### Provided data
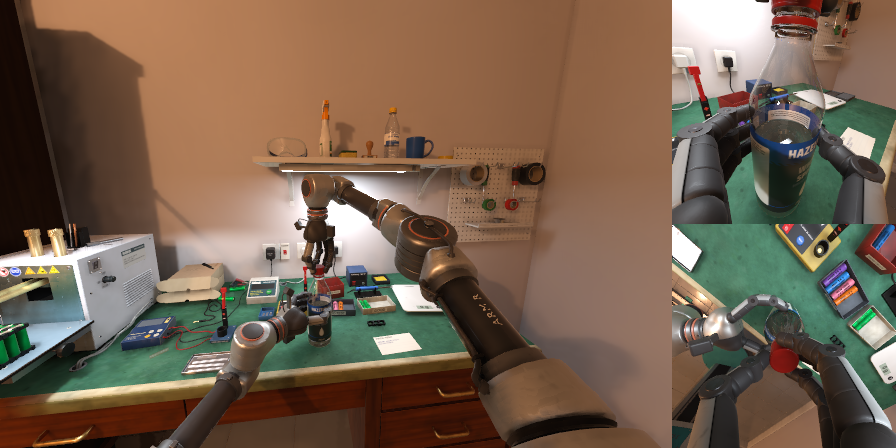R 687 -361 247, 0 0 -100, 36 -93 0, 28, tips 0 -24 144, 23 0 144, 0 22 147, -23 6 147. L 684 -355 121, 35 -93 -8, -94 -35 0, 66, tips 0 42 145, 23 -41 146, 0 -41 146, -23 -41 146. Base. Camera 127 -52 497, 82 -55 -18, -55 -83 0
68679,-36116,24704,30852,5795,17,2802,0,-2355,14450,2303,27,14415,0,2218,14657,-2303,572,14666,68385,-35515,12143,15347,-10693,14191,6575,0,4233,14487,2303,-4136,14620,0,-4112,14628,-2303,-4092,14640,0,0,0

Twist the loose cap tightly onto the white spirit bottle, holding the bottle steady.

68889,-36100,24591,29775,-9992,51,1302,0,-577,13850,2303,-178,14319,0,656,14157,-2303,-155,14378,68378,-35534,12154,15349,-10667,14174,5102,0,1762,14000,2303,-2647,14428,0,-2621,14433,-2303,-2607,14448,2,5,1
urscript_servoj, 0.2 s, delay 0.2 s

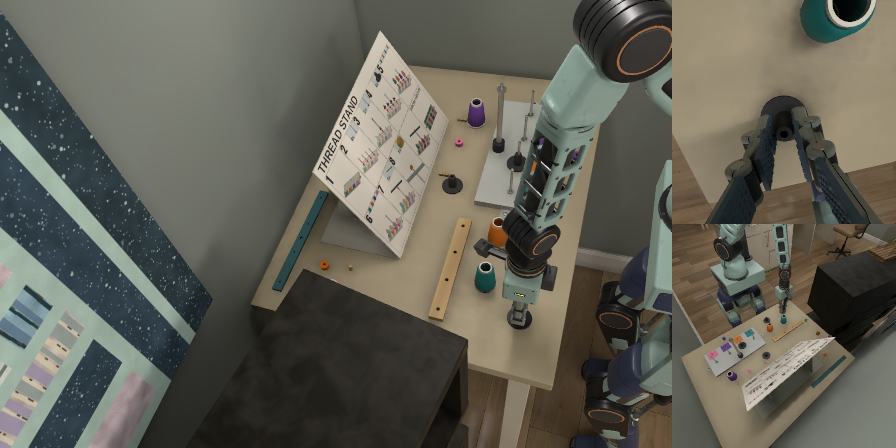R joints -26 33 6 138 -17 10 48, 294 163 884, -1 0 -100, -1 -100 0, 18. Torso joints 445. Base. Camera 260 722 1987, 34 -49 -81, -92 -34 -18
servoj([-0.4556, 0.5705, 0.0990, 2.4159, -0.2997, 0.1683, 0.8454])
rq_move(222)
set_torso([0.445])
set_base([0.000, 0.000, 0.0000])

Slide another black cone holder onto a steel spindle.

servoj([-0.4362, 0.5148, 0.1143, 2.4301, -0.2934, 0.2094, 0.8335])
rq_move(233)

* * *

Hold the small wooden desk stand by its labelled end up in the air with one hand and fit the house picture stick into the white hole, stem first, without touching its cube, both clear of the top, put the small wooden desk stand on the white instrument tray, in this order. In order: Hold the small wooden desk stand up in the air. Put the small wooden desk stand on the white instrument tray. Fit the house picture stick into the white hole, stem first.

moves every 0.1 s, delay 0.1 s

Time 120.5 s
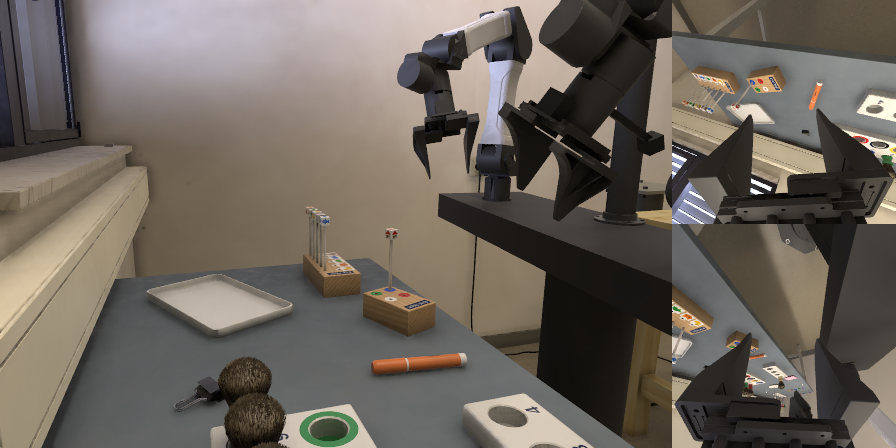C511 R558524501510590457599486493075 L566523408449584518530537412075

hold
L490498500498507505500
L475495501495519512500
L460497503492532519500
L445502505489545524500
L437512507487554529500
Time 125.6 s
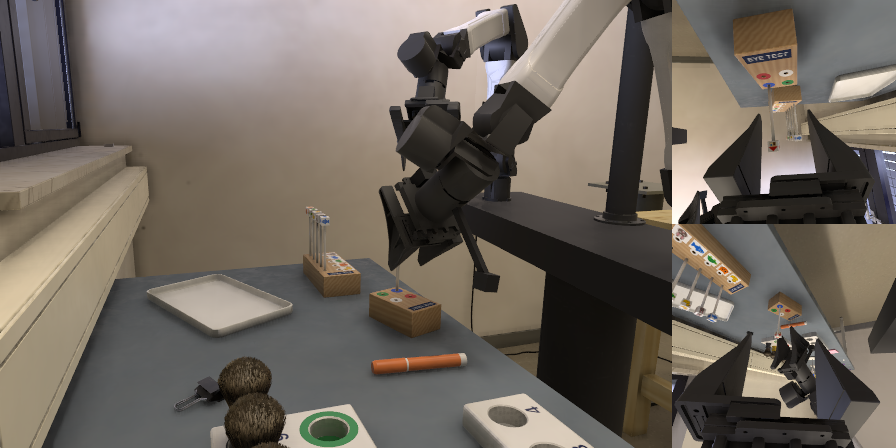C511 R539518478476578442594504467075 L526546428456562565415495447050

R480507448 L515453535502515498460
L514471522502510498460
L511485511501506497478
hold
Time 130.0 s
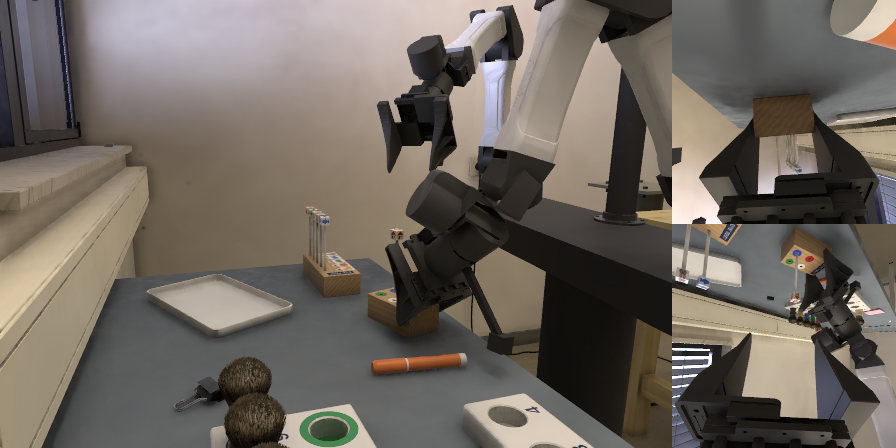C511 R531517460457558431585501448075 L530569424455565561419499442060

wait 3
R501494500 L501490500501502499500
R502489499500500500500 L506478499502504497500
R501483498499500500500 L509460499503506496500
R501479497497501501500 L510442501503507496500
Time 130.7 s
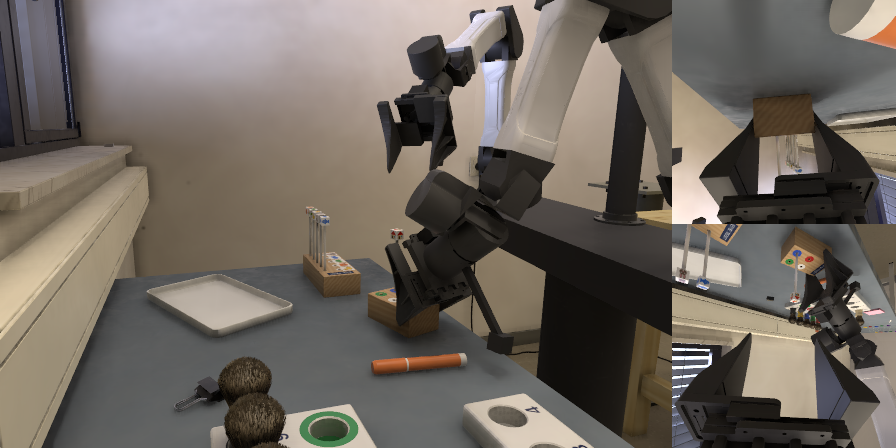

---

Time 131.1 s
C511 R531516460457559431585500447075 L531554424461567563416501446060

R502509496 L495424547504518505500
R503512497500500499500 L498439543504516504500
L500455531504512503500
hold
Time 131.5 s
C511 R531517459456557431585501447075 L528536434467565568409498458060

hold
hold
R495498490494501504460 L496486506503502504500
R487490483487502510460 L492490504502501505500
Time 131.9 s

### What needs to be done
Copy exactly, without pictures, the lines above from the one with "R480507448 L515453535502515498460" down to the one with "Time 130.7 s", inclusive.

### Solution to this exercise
R480507448 L515453535502515498460
L514471522502510498460
L511485511501506497478
hold
Time 130.0 s
C511 R531517460457558431585501448075 L530569424455565561419499442060

wait 3
R501494500 L501490500501502499500
R502489499500500500500 L506478499502504497500
R501483498499500500500 L509460499503506496500
R501479497497501501500 L510442501503507496500
Time 130.7 s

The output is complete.